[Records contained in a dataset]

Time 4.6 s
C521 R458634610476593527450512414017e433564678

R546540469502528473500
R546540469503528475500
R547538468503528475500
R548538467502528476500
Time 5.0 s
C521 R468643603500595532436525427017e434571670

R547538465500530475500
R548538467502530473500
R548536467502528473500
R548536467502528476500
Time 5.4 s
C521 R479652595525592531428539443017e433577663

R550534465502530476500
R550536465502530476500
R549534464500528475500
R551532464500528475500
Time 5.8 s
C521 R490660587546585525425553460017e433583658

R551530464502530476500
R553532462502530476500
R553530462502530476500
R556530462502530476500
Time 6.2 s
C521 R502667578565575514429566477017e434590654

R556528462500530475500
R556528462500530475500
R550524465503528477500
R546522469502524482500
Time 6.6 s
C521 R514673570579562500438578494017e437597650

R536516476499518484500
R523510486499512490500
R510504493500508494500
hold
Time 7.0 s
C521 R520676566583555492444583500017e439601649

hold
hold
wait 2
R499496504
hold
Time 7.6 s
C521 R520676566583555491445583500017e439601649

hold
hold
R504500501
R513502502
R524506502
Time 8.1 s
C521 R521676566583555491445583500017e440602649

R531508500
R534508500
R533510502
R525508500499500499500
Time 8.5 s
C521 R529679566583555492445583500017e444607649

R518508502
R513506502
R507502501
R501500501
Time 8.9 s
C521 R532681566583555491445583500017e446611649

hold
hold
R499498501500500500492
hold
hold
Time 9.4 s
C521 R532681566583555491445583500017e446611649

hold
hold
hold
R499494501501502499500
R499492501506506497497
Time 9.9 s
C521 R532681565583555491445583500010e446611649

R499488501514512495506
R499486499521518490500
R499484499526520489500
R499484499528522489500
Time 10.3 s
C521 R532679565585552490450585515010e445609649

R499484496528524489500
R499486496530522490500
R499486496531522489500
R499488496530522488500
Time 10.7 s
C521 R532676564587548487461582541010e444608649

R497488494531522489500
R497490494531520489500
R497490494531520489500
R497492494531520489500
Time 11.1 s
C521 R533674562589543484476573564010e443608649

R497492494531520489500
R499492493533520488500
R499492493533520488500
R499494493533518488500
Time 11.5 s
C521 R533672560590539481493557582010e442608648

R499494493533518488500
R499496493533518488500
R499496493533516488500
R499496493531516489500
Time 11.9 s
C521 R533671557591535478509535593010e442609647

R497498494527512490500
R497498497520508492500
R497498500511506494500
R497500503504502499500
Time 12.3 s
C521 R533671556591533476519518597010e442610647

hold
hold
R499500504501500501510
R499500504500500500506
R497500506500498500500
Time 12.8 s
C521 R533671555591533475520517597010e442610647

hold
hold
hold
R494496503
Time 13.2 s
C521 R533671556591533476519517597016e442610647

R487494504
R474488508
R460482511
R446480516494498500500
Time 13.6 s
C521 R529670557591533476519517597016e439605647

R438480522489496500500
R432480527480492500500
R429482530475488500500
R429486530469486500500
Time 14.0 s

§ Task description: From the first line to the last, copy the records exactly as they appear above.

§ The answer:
Time 4.6 s
C521 R458634610476593527450512414017e433564678

R546540469502528473500
R546540469503528475500
R547538468503528475500
R548538467502528476500
Time 5.0 s
C521 R468643603500595532436525427017e434571670

R547538465500530475500
R548538467502530473500
R548536467502528473500
R548536467502528476500
Time 5.4 s
C521 R479652595525592531428539443017e433577663

R550534465502530476500
R550536465502530476500
R549534464500528475500
R551532464500528475500
Time 5.8 s
C521 R490660587546585525425553460017e433583658

R551530464502530476500
R553532462502530476500
R553530462502530476500
R556530462502530476500
Time 6.2 s
C521 R502667578565575514429566477017e434590654

R556528462500530475500
R556528462500530475500
R550524465503528477500
R546522469502524482500
Time 6.6 s
C521 R514673570579562500438578494017e437597650

R536516476499518484500
R523510486499512490500
R510504493500508494500
hold
Time 7.0 s
C521 R520676566583555492444583500017e439601649

hold
hold
wait 2
R499496504
hold
Time 7.6 s
C521 R520676566583555491445583500017e439601649

hold
hold
R504500501
R513502502
R524506502
Time 8.1 s
C521 R521676566583555491445583500017e440602649

R531508500
R534508500
R533510502
R525508500499500499500
Time 8.5 s
C521 R529679566583555492445583500017e444607649

R518508502
R513506502
R507502501
R501500501
Time 8.9 s
C521 R532681566583555491445583500017e446611649

hold
hold
R499498501500500500492
hold
hold
Time 9.4 s
C521 R532681566583555491445583500017e446611649

hold
hold
hold
R499494501501502499500
R499492501506506497497
Time 9.9 s
C521 R532681565583555491445583500010e446611649

R499488501514512495506
R499486499521518490500
R499484499526520489500
R499484499528522489500
Time 10.3 s
C521 R532679565585552490450585515010e445609649

R499484496528524489500
R499486496530522490500
R499486496531522489500
R499488496530522488500
Time 10.7 s
C521 R532676564587548487461582541010e444608649

R497488494531522489500
R497490494531520489500
R497490494531520489500
R497492494531520489500
Time 11.1 s
C521 R533674562589543484476573564010e443608649

R497492494531520489500
R499492493533520488500
R499492493533520488500
R499494493533518488500
Time 11.5 s
C521 R533672560590539481493557582010e442608648

R499494493533518488500
R499496493533518488500
R499496493533516488500
R499496493531516489500
Time 11.9 s
C521 R533671557591535478509535593010e442609647

R497498494527512490500
R497498497520508492500
R497498500511506494500
R497500503504502499500
Time 12.3 s
C521 R533671556591533476519518597010e442610647

hold
hold
R499500504501500501510
R499500504500500500506
R497500506500498500500
Time 12.8 s
C521 R533671555591533475520517597010e442610647

hold
hold
hold
R494496503
Time 13.2 s
C521 R533671556591533476519517597016e442610647

R487494504
R474488508
R460482511
R446480516494498500500
Time 13.6 s
C521 R529670557591533476519517597016e439605647

R438480522489496500500
R432480527480492500500
R429482530475488500500
R429486530469486500500
Time 14.0 s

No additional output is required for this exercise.